Mais, même le langage des scientifiques est porteur de leur vérité subjective et arrive toujours un moment où le discours de la science est infléchi par l’histoire et la subjectivité de chacun de ceux qui le tiennent.
Pour autant les certitudes rassurantes du signe persistent et dévient le regard porté sur le réel des faits. C’est cela qui fait symptôme.
Le symptôme témoigne du fait que le sujet est touché par le réel et que la fonction qu’a la parole dans le champ du langage introduit en lui un manque radical.
Ce n’est qu’en acceptant ce manque à être qui fait que le parlêtre ne pourra jamais tout dire, que la vérité ne sera jamais toute et que le réel est de l’ordre de l’impossible,
que pourra surgir une énonciation qui peut permettre à un sujet de s’évader de l’Empire du Signe.
Les avalanches successives d’images-sons non élaborées, non filtrées par la prise de distance indispensable au temps pour comprendre,
peuvent venir boucher notre capacité à accueillir le réel comme impossible et nous confiner dans une impuissance seulement commensurable à l’angoisse qu’elle accompagne.
Ce confinement de la pensée me paraît au moins aussi traumatisant que le confinement physique auquel nous sommes contraints.

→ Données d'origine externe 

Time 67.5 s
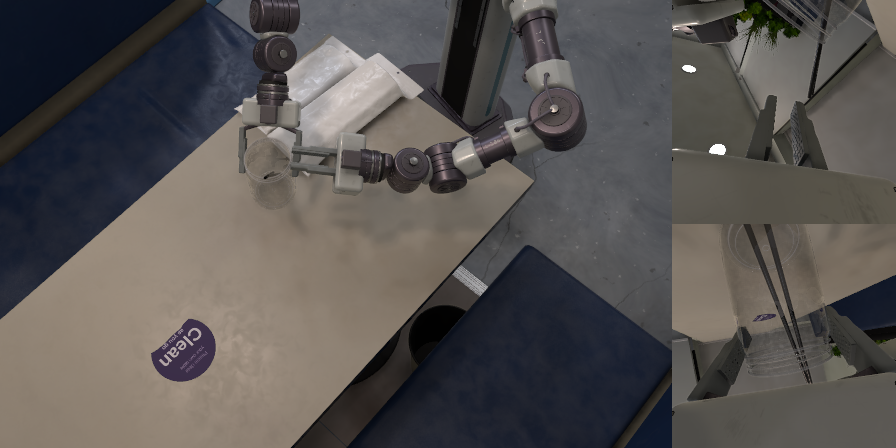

On sait que le mot angoisse vient du latin angustia qui veut dire resserrement, le verbe ango signifiant serrer. L’affect d’angoisse est consubstantielle au confinement,
mais, si à l’angoisse physique liée à un périmètre resserré s’ajoute une angoisse liée à un trop plein de représentations, que celles-ci soit de choses ou de mots,
le confinement peut atteindre le niveau d’un trauma sidérant qui paralyse toute la dynamique psychique.
Lacan soutenait « Ainsi le symbole se manifeste d’abord comme le meurtre de la chose et cette mort constitue dans le sujet l’éternisation de son désir »
Il est bien difficile en cette période de crise de maintenir cette distance entre la chose et le mot,
distance indispensable au maintien d’une énergie psychique et à un temps pour comprendre.
La musique, la danse, le dessin ou la peinture, la lecture, la poésie sans aucun doute, actualisent cette distance là.
Je finirai comme j’ai commencé avec Hugo qui nous rappelle que
« La destinée nous tend parfois un verre de folie à boire. Une main sort du nuage et nous offre brusquement la coupe sombre où est l’ivresse inconnue. »
Nous ne devons pas nous enivrer d’images et de mots mais nous ne pouvons qu’accepter cette coupe sombre qui nous est tendue...
Bon courage à tous, et à très bientôt j’espère.